L’entreprise de cybersécurité ReliaQuest a confirmé que l’un de ses employés avait été la cible d’une attaque d’ingénierie sociale au cours de laquelle les attaquants s’étaient fait passer pour un membre de l’équipe de sécurité, mais que leur tentative d’accéder aux systèmes et aux données de l’entreprise avait échoué. L’entreprise a expliqué que les attaquants avaient appelé plusieurs employés et tenté de les rediriger vers une fausse page de connexion au service d’authentification unique SSO hébergée derrière un réseau de distribution de contenu.
L’affaire a commencé après que l’unité de recherche sur les menaces de ReliaQuest a alerté sur une campagne qu’elle attribue au groupe d’extorsion ShinyHunters, reposant sur l’enregistrement de domaines sous l’extension .claims et la création d’adresses ressemblant aux domaines des services d’assistance et des équipes informatiques des organisations ciblées. L’entreprise a indiqué que les domaines suivaient un modèle comprenant le nom ou l’abréviation de l’organisation avant l’extension, tandis que des sources de BleepingComputer ont identifié le domaine utilisé lors de cet incident comme étant reliaquest.claims.
Un accès temporaire sans franchissement vers les applications
L’un des employés ciblés a réussi à saisir ses identifiants sur la fausse page SSO et a également approuvé une notification d’authentification multifacteur sur son téléphone. Cela a donné à l’attaquant un accès temporaire en lecture seule au tableau de bord d’identité de ReliaQuest. Il semble que l’attaquant ait utilisé le nom d’un véritable employé de l’équipe de sécurité lors des appels d’hameçonnage vocal.
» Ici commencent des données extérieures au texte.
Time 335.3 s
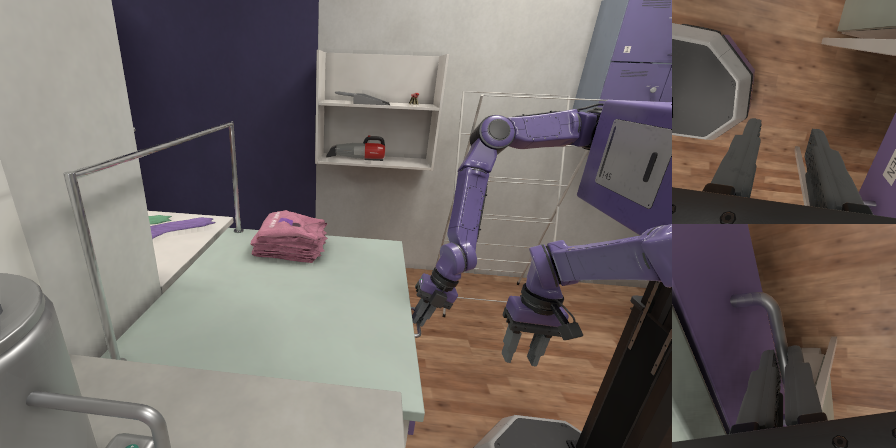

Cependant, l’accès ne s’est pas transformé en compromission plus large. L’entreprise a déclaré que les contrôles de confiance des appareils avaient empêché les tentatives ultérieures d’accès aux applications via le tableau de bord d’identité et que l’attaquant continuait de recevoir des refus lorsqu’il tentait d’utiliser ces applications. Selon ReliaQuest, aucune de ses applications ou de ses systèmes n’a été consulté et les données des clients n’ont pas été touchées.
L’entreprise a mis fin aux sessions de l’attaquant, révoqué le mot de passe exposé et réinitialisé tous les jetons d’authentification. Elle a également vérifié l’application des contrôles d’accès, de la confiance des appareils et de l’accès depuis l’intérieur du réseau depuis le 21 août, et a déclaré que l’enquête n’avait trouvé aucun élément attestant d’un accès à d’autres comptes, applications ou données, ni de la création par l’attaquant d’un mécanisme de persistance au sein de ses systèmes.
Que montre concrètement cet incident ?
L’incident révèle que le succès d’un hameçonnage, le vol d’identifiants et l’approbation d’une demande MFA ne signifient pas automatiquement que l’attaquant est capable d’accéder aux ressources de l’organisation. Dans ce cas, une couche ultérieure de contrôles a bloqué les tentatives provenant d’un appareil ou d’un contexte ne satisfaisant pas aux exigences de confiance. Il s’agit d’une interprétation fondée sur la chronologie de l’incident telle que décrite par ReliaQuest, et non d’un élément prouvant que l’authentification multifacteur seule a empêché la compromission.
ShinyHunters a publié des captures d’écran qu’il présente comme la preuve du piratage d’un compte Okta SSO appartenant à un employé de ReliaQuest, puis a intégré ces captures à son site de divulgation de données. Dans une publication, le groupe a fait référence aux précédents rapports de ReliaQuest le concernant et a également déclaré à BleepingComputer que son accès était limité à la lecture et ne s’étendait pas aux applications, aux systèmes ou aux données des clients. Toutefois, ReliaQuest n’a pas confirmé davantage que l’entité ayant mené l’attaque était ShinyHunters ; l’attribution de l’incident au groupe reste donc une allégation non tranchée au vu des informations disponibles.